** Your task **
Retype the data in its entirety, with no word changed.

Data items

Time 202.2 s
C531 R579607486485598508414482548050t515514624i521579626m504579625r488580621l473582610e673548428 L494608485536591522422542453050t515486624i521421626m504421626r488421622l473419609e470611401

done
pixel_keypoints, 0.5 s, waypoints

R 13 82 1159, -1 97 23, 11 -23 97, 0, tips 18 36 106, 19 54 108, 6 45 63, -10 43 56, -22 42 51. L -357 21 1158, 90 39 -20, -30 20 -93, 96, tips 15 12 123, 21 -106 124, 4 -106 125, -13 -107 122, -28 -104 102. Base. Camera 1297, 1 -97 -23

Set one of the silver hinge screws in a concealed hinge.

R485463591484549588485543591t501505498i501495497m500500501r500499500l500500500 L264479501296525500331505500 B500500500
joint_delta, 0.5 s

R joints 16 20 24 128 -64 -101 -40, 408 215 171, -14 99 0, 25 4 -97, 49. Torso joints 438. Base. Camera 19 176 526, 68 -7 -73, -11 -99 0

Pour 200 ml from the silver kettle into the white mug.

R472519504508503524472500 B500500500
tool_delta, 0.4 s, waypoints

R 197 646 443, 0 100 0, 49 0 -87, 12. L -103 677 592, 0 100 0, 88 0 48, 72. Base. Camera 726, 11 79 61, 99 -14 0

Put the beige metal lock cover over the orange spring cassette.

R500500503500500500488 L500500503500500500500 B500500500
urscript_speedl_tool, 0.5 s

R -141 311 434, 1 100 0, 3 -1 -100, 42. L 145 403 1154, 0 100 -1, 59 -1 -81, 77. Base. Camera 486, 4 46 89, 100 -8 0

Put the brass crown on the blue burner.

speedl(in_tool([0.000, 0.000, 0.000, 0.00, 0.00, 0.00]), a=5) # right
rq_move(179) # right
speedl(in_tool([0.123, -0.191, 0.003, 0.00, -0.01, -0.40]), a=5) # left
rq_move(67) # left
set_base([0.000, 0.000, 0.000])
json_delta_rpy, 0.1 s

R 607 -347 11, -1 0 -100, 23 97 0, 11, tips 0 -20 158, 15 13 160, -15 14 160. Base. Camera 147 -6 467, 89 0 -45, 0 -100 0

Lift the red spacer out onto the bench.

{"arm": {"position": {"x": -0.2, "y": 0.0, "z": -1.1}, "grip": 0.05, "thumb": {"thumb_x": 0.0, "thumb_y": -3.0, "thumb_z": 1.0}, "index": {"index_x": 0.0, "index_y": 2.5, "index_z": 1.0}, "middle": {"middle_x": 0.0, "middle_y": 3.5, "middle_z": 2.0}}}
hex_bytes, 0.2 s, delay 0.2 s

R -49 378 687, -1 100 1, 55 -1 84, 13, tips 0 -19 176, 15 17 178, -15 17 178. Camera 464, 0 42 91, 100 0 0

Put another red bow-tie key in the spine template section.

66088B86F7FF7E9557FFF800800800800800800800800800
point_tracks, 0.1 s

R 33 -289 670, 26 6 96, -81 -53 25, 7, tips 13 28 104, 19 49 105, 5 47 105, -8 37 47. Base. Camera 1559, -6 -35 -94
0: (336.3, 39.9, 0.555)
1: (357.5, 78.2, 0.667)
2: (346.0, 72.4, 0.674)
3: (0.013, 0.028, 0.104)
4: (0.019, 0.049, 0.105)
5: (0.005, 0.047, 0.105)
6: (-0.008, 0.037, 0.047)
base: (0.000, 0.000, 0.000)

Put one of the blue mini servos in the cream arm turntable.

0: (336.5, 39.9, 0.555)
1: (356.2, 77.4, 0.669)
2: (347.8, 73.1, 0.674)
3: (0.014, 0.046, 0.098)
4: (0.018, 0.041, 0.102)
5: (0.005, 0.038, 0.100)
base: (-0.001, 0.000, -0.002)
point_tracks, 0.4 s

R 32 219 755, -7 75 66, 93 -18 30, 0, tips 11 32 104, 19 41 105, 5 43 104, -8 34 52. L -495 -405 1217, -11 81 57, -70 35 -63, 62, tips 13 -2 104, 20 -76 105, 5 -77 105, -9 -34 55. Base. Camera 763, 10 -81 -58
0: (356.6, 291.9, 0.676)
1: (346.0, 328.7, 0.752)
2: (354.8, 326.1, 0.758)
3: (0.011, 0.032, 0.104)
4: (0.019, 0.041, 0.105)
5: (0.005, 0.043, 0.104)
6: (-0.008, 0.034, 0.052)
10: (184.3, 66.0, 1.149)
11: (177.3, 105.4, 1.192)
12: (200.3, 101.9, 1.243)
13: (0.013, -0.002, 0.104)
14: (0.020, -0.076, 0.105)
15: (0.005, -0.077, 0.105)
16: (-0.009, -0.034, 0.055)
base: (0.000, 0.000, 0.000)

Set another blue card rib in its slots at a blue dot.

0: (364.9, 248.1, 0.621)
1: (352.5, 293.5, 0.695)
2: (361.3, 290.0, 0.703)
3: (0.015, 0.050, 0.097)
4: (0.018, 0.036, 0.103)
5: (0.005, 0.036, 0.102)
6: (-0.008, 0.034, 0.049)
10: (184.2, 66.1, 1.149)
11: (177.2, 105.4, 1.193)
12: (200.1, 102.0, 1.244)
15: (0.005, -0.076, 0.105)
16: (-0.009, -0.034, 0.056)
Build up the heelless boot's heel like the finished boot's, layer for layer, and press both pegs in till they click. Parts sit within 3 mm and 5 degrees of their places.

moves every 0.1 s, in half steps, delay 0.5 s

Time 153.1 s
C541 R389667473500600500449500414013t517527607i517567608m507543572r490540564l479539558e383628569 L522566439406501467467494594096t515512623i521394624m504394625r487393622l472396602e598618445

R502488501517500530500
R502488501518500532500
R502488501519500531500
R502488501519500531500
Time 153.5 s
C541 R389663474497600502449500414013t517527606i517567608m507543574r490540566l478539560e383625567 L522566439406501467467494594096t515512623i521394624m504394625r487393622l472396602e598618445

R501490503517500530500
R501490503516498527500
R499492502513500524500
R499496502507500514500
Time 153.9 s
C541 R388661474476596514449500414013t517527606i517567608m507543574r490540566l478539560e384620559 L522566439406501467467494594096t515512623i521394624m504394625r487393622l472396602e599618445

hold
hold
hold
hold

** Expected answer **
Time 202.2 s
C531 R579607486485598508414482548050t515514624i521579626m504579625r488580621l473582610e673548428 L494608485536591522422542453050t515486624i521421626m504421626r488421622l473419609e470611401

done
pixel_keypoints, 0.5 s, waypoints

R 13 82 1159, -1 97 23, 11 -23 97, 0, tips 18 36 106, 19 54 108, 6 45 63, -10 43 56, -22 42 51. L -357 21 1158, 90 39 -20, -30 20 -93, 96, tips 15 12 123, 21 -106 124, 4 -106 125, -13 -107 122, -28 -104 102. Base. Camera 1297, 1 -97 -23

Set one of the silver hinge screws in a concealed hinge.

R485463591484549588485543591t501505498i501495497m500500501r500499500l500500500 L264479501296525500331505500 B500500500
joint_delta, 0.5 s

R joints 16 20 24 128 -64 -101 -40, 408 215 171, -14 99 0, 25 4 -97, 49. Torso joints 438. Base. Camera 19 176 526, 68 -7 -73, -11 -99 0

Pour 200 ml from the silver kettle into the white mug.

R472519504508503524472500 B500500500
tool_delta, 0.4 s, waypoints

R 197 646 443, 0 100 0, 49 0 -87, 12. L -103 677 592, 0 100 0, 88 0 48, 72. Base. Camera 726, 11 79 61, 99 -14 0

Put the beige metal lock cover over the orange spring cassette.

R500500503500500500488 L500500503500500500500 B500500500
urscript_speedl_tool, 0.5 s

R -141 311 434, 1 100 0, 3 -1 -100, 42. L 145 403 1154, 0 100 -1, 59 -1 -81, 77. Base. Camera 486, 4 46 89, 100 -8 0

Put the brass crown on the blue burner.

speedl(in_tool([0.000, 0.000, 0.000, 0.00, 0.00, 0.00]), a=5) # right
rq_move(179) # right
speedl(in_tool([0.123, -0.191, 0.003, 0.00, -0.01, -0.40]), a=5) # left
rq_move(67) # left
set_base([0.000, 0.000, 0.000])
json_delta_rpy, 0.1 s

R 607 -347 11, -1 0 -100, 23 97 0, 11, tips 0 -20 158, 15 13 160, -15 14 160. Base. Camera 147 -6 467, 89 0 -45, 0 -100 0

Lift the red spacer out onto the bench.

{"arm": {"position": {"x": -0.2, "y": 0.0, "z": -1.1}, "grip": 0.05, "thumb": {"thumb_x": 0.0, "thumb_y": -3.0, "thumb_z": 1.0}, "index": {"index_x": 0.0, "index_y": 2.5, "index_z": 1.0}, "middle": {"middle_x": 0.0, "middle_y": 3.5, "middle_z": 2.0}}}
hex_bytes, 0.2 s, delay 0.2 s

R -49 378 687, -1 100 1, 55 -1 84, 13, tips 0 -19 176, 15 17 178, -15 17 178. Camera 464, 0 42 91, 100 0 0

Put another red bow-tie key in the spine template section.

66088B86F7FF7E9557FFF800800800800800800800800800
point_tracks, 0.1 s

R 33 -289 670, 26 6 96, -81 -53 25, 7, tips 13 28 104, 19 49 105, 5 47 105, -8 37 47. Base. Camera 1559, -6 -35 -94
0: (336.3, 39.9, 0.555)
1: (357.5, 78.2, 0.667)
2: (346.0, 72.4, 0.674)
3: (0.013, 0.028, 0.104)
4: (0.019, 0.049, 0.105)
5: (0.005, 0.047, 0.105)
6: (-0.008, 0.037, 0.047)
base: (0.000, 0.000, 0.000)

Put one of the blue mini servos in the cream arm turntable.

0: (336.5, 39.9, 0.555)
1: (356.2, 77.4, 0.669)
2: (347.8, 73.1, 0.674)
3: (0.014, 0.046, 0.098)
4: (0.018, 0.041, 0.102)
5: (0.005, 0.038, 0.100)
base: (-0.001, 0.000, -0.002)
point_tracks, 0.4 s

R 32 219 755, -7 75 66, 93 -18 30, 0, tips 11 32 104, 19 41 105, 5 43 104, -8 34 52. L -495 -405 1217, -11 81 57, -70 35 -63, 62, tips 13 -2 104, 20 -76 105, 5 -77 105, -9 -34 55. Base. Camera 763, 10 -81 -58
0: (356.6, 291.9, 0.676)
1: (346.0, 328.7, 0.752)
2: (354.8, 326.1, 0.758)
3: (0.011, 0.032, 0.104)
4: (0.019, 0.041, 0.105)
5: (0.005, 0.043, 0.104)
6: (-0.008, 0.034, 0.052)
10: (184.3, 66.0, 1.149)
11: (177.3, 105.4, 1.192)
12: (200.3, 101.9, 1.243)
13: (0.013, -0.002, 0.104)
14: (0.020, -0.076, 0.105)
15: (0.005, -0.077, 0.105)
16: (-0.009, -0.034, 0.055)
base: (0.000, 0.000, 0.000)

Set another blue card rib in its slots at a blue dot.

0: (364.9, 248.1, 0.621)
1: (352.5, 293.5, 0.695)
2: (361.3, 290.0, 0.703)
3: (0.015, 0.050, 0.097)
4: (0.018, 0.036, 0.103)
5: (0.005, 0.036, 0.102)
6: (-0.008, 0.034, 0.049)
10: (184.2, 66.1, 1.149)
11: (177.2, 105.4, 1.193)
12: (200.1, 102.0, 1.244)
15: (0.005, -0.076, 0.105)
16: (-0.009, -0.034, 0.056)
Build up the heelless boot's heel like the finished boot's, layer for layer, and press both pegs in till they click. Parts sit within 3 mm and 5 degrees of their places.

moves every 0.1 s, in half steps, delay 0.5 s

Time 153.1 s
C541 R389667473500600500449500414013t517527607i517567608m507543572r490540564l479539558e383628569 L522566439406501467467494594096t515512623i521394624m504394625r487393622l472396602e598618445

R502488501517500530500
R502488501518500532500
R502488501519500531500
R502488501519500531500
Time 153.5 s
C541 R389663474497600502449500414013t517527606i517567608m507543574r490540566l478539560e383625567 L522566439406501467467494594096t515512623i521394624m504394625r487393622l472396602e598618445

R501490503517500530500
R501490503516498527500
R499492502513500524500
R499496502507500514500
Time 153.9 s
C541 R388661474476596514449500414013t517527606i517567608m507543574r490540566l478539560e384620559 L522566439406501467467494594096t515512623i521394624m504394625r487393622l472396602e599618445

hold
hold
hold
hold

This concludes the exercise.